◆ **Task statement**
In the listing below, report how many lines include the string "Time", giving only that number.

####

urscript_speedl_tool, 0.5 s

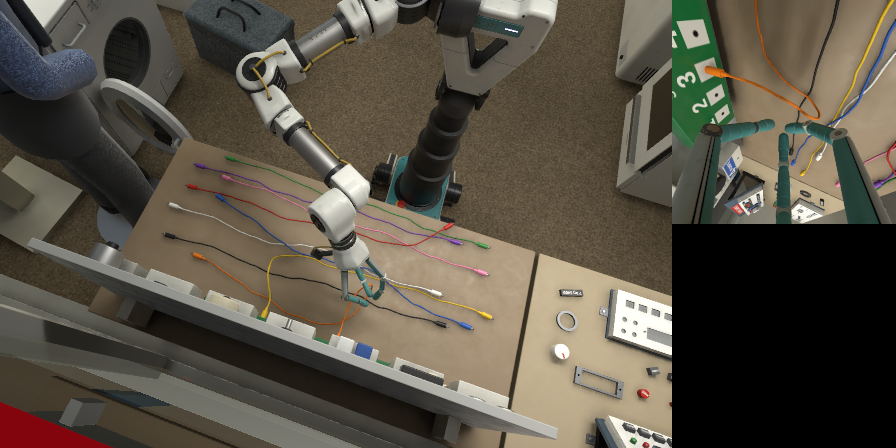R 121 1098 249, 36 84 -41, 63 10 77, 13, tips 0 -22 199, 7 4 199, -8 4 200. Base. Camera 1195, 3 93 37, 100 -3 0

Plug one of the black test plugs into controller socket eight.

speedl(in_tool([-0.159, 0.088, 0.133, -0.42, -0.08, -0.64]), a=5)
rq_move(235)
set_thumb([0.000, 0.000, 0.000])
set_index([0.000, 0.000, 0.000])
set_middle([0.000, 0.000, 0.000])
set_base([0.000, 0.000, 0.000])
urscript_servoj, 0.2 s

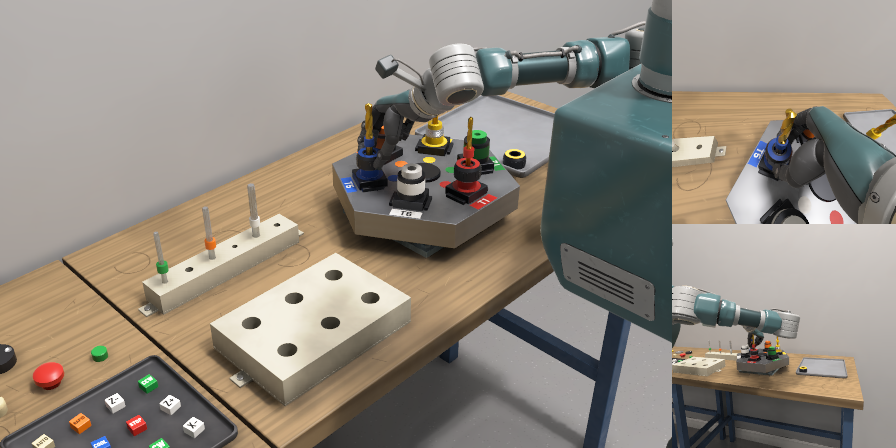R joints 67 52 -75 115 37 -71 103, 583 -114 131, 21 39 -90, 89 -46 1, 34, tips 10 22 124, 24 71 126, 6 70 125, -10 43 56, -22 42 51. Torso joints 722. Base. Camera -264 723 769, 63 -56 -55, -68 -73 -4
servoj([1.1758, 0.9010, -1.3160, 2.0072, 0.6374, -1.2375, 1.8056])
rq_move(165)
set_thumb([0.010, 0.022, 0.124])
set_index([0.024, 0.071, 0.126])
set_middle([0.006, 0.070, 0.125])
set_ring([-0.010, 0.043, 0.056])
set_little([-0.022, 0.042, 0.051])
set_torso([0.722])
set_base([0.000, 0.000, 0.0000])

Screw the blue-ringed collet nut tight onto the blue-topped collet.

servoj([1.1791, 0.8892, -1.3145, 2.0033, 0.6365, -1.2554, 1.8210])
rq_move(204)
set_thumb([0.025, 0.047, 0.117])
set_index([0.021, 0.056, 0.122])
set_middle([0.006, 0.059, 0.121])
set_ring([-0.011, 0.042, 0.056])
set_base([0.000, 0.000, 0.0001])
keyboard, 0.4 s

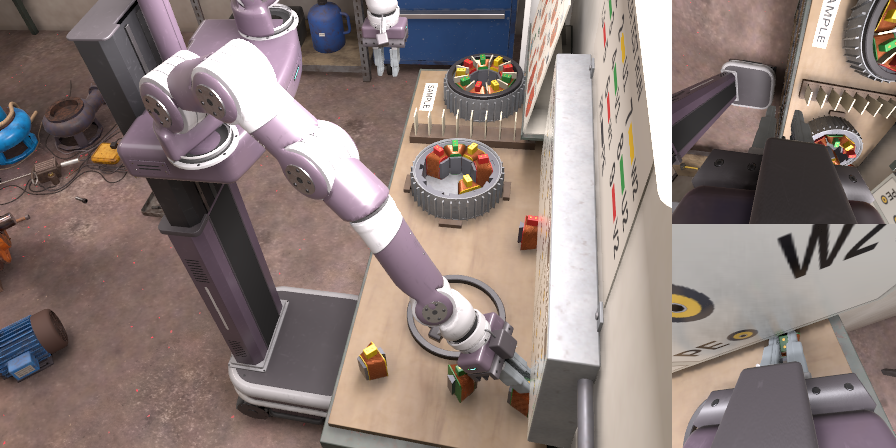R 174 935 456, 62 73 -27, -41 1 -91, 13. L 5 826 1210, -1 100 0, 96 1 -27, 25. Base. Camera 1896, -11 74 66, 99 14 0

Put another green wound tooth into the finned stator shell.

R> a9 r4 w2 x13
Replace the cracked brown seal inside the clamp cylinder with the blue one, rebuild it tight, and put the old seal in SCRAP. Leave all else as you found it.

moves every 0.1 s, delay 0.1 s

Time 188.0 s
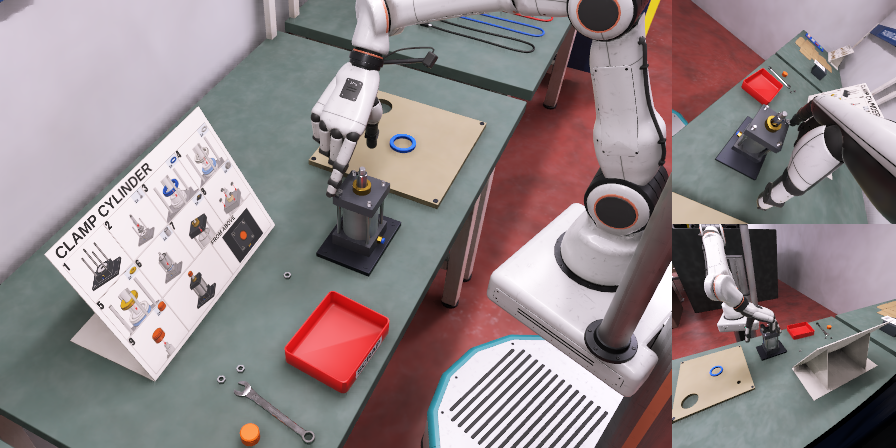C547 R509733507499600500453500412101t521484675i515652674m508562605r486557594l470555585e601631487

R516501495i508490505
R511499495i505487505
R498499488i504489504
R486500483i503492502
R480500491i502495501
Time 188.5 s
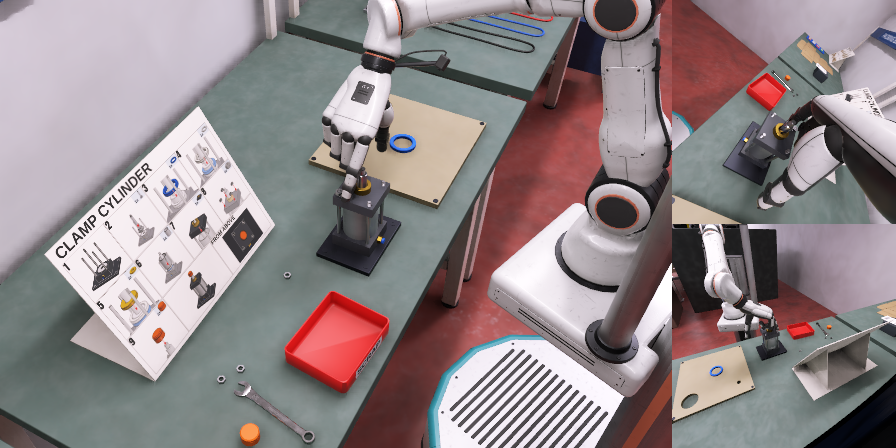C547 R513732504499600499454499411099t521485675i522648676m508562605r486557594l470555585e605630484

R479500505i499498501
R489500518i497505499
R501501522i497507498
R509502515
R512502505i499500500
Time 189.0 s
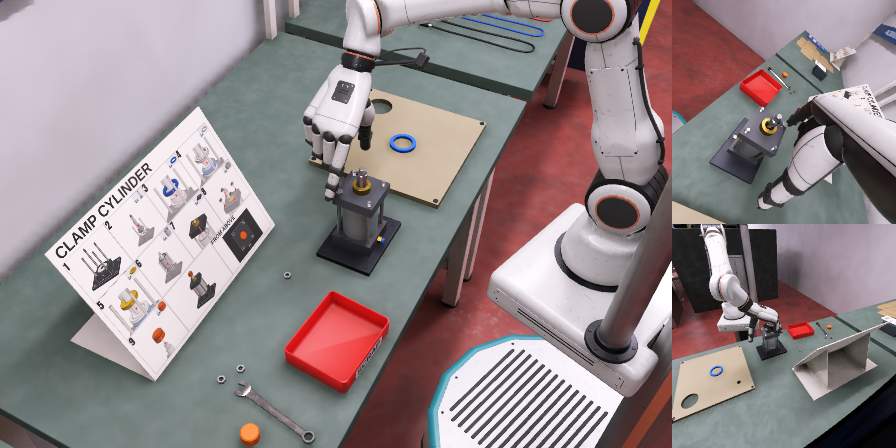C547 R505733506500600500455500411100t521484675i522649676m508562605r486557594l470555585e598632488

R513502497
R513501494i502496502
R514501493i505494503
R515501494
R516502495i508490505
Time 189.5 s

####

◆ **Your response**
4